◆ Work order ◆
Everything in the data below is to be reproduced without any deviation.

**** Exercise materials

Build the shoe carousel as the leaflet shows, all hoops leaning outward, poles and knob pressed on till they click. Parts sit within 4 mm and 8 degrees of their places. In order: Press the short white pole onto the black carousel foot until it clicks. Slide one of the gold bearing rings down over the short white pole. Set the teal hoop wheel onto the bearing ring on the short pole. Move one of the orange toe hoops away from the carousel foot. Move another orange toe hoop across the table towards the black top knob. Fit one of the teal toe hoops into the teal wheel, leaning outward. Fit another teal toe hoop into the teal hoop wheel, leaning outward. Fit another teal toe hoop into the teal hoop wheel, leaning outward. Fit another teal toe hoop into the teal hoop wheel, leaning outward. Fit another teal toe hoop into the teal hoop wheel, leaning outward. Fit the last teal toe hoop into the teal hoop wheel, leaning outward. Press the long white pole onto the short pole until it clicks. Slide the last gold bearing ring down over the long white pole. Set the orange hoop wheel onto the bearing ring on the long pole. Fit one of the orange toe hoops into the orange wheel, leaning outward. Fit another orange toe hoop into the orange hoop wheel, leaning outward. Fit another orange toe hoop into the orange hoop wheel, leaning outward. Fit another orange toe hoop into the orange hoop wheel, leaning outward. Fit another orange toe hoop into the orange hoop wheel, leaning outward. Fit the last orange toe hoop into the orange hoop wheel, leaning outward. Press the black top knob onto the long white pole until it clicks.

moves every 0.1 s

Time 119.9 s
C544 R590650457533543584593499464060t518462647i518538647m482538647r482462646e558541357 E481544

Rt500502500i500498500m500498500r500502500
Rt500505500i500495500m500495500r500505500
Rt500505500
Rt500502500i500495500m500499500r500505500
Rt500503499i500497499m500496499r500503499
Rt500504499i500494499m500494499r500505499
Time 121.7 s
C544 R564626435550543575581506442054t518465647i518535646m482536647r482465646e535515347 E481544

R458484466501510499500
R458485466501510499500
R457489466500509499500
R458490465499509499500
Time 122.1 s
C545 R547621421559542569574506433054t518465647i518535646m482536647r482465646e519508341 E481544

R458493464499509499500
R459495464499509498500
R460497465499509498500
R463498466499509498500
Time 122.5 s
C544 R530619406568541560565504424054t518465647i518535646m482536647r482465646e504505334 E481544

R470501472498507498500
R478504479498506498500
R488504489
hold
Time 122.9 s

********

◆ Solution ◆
Build the shoe carousel as the leaflet shows, all hoops leaning outward, poles and knob pressed on till they click. Parts sit within 4 mm and 8 degrees of their places. In order: Press the short white pole onto the black carousel foot until it clicks. Slide one of the gold bearing rings down over the short white pole. Set the teal hoop wheel onto the bearing ring on the short pole. Move one of the orange toe hoops away from the carousel foot. Move another orange toe hoop across the table towards the black top knob. Fit one of the teal toe hoops into the teal wheel, leaning outward. Fit another teal toe hoop into the teal hoop wheel, leaning outward. Fit another teal toe hoop into the teal hoop wheel, leaning outward. Fit another teal toe hoop into the teal hoop wheel, leaning outward. Fit another teal toe hoop into the teal hoop wheel, leaning outward. Fit the last teal toe hoop into the teal hoop wheel, leaning outward. Press the long white pole onto the short pole until it clicks. Slide the last gold bearing ring down over the long white pole. Set the orange hoop wheel onto the bearing ring on the long pole. Fit one of the orange toe hoops into the orange wheel, leaning outward. Fit another orange toe hoop into the orange hoop wheel, leaning outward. Fit another orange toe hoop into the orange hoop wheel, leaning outward. Fit another orange toe hoop into the orange hoop wheel, leaning outward. Fit another orange toe hoop into the orange hoop wheel, leaning outward. Fit the last orange toe hoop into the orange hoop wheel, leaning outward. Press the black top knob onto the long white pole until it clicks.

moves every 0.1 s

Time 119.9 s
C544 R590650457533543584593499464060t518462647i518538647m482538647r482462646e558541357 E481544

Rt500502500i500498500m500498500r500502500
Rt500505500i500495500m500495500r500505500
Rt500505500
Rt500502500i500495500m500499500r500505500
Rt500503499i500497499m500496499r500503499
Rt500504499i500494499m500494499r500505499
Time 121.7 s
C544 R564626435550543575581506442054t518465647i518535646m482536647r482465646e535515347 E481544

R458484466501510499500
R458485466501510499500
R457489466500509499500
R458490465499509499500
Time 122.1 s
C545 R547621421559542569574506433054t518465647i518535646m482536647r482465646e519508341 E481544

R458493464499509499500
R459495464499509498500
R460497465499509498500
R463498466499509498500
Time 122.5 s
C544 R530619406568541560565504424054t518465647i518535646m482536647r482465646e504505334 E481544

R470501472498507498500
R478504479498506498500
R488504489
hold
Time 122.9 s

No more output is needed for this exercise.